Annotation Guidelines

It is important to understand how the training and testing annotations were created. Much work went into codifying what should be coded and how. The guidelines were greatly consulted to insure annotations were consistent and correct. The guidelines for Annotating Body Function can be found here, along with an appendix of common acronyms and abbreviations can be found here

Publications and Presentations

Title Citation Description
Extracting Body Function from Clinical Text G Divita, J Lo, C Zhou, K Coale, E Rasch. Extracting Body Function from Clinical Text Proceedings of the Second Workshop on Artificial Intelligence for Function, Disability, and Health (AI4Function 2021), Online, August 20-21, 2021. Edited by: Denis Newman-Griffis, Bart Desmet, Ayah Zirikly, Suzanne Tamang, Hongfang Liu Submitted by: Denis Newman-Griffis Published on CEUR-WS: 15-Aug-2021ONLINE: Vol-2926 paper 3 This paper describes finding Body Function (BF) mentions within clinical text. Body Function is noted in clinical documents to provide information on potential pathologies within underlying body systems or structures. BF mentions are embedded in highly formatted structures where the formats include implied scoping boundaries that confound existing NLP segmentation and document decomposition techniques. We have created two extraction systems: a dictionary lookup rule-based version, and a conditional random field (CRF)
Extracting Body Function Information Using Rule-based Methods: Highlighting Structure and Formatting Challenges in Clinical Text Divita G, Coale K, Camacho Maldonado J, Jiménez Silva R, Rasch E. Extracting Body Function Information Using Rule-based Methods: Highlighting Structure and Formatting Challenges in Clinical Text Frontiers in Digital Health.:162. This paper is the follow-up paper running and tuning the application to work with the even more challenging SSA claimant data, which was from paper sources, OCR'd, from vendors across the U.S.

License

All source code and documentation contained in this package are distributed under the terms in the LICENSE file (modified BSD).

Building From Source Code

This repo includes both the source code for the Body Function application, along with those jars which are dependencies which are not distributed via a nexus service. See the project/readme.md for details.
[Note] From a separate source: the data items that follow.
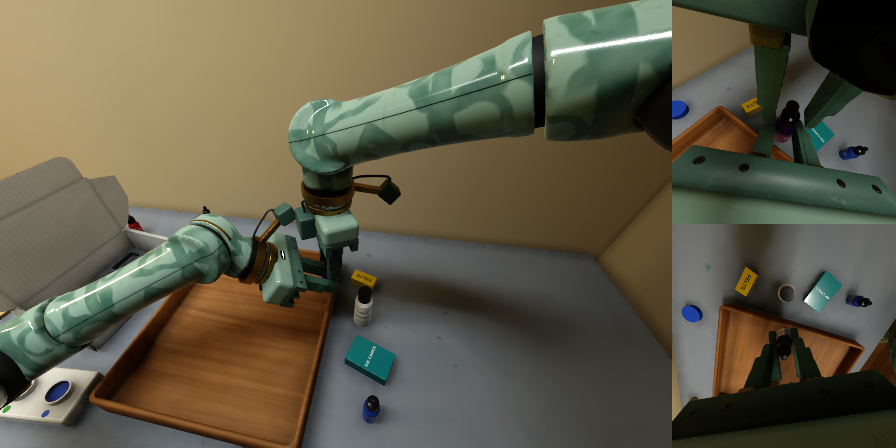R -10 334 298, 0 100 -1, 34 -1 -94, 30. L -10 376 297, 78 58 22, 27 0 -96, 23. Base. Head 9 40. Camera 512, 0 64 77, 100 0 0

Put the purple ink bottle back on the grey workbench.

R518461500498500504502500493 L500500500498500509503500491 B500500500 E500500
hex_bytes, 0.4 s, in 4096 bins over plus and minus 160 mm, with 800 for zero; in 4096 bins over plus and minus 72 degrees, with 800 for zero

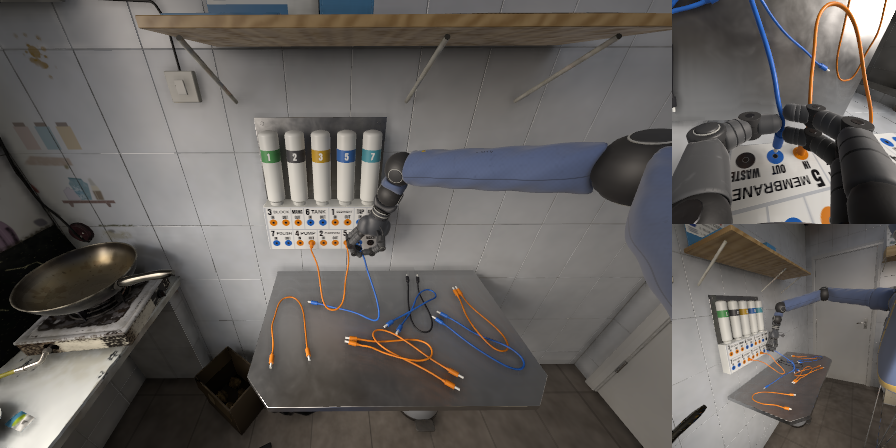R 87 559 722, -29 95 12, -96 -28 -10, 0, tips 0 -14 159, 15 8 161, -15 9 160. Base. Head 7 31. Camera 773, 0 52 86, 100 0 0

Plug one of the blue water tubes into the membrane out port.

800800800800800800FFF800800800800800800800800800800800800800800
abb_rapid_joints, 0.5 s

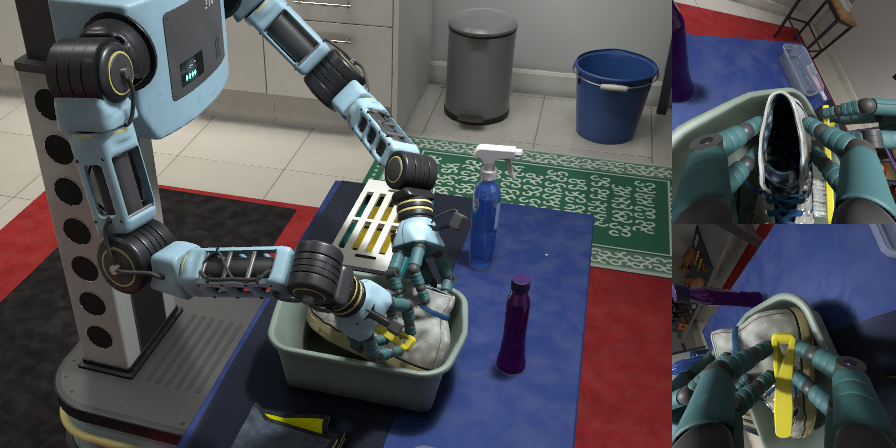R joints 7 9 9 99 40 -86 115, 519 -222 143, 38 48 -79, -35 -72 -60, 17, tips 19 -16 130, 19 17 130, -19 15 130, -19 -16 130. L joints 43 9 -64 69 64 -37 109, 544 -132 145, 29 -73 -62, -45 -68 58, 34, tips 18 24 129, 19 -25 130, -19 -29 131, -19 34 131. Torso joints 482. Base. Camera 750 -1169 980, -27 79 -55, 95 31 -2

Note: This repo relies on functionality from the repo/project Java-NLP-Framework. For conviencence, those jars in which the Body Function repo relies upon are included in this repo. However, the sources for Java-NLP-Framework are available from the java-NLP-Framework repo. See the readme.md for details.

Acknowledgments

See the acknowledgments file for what software we use and attribute.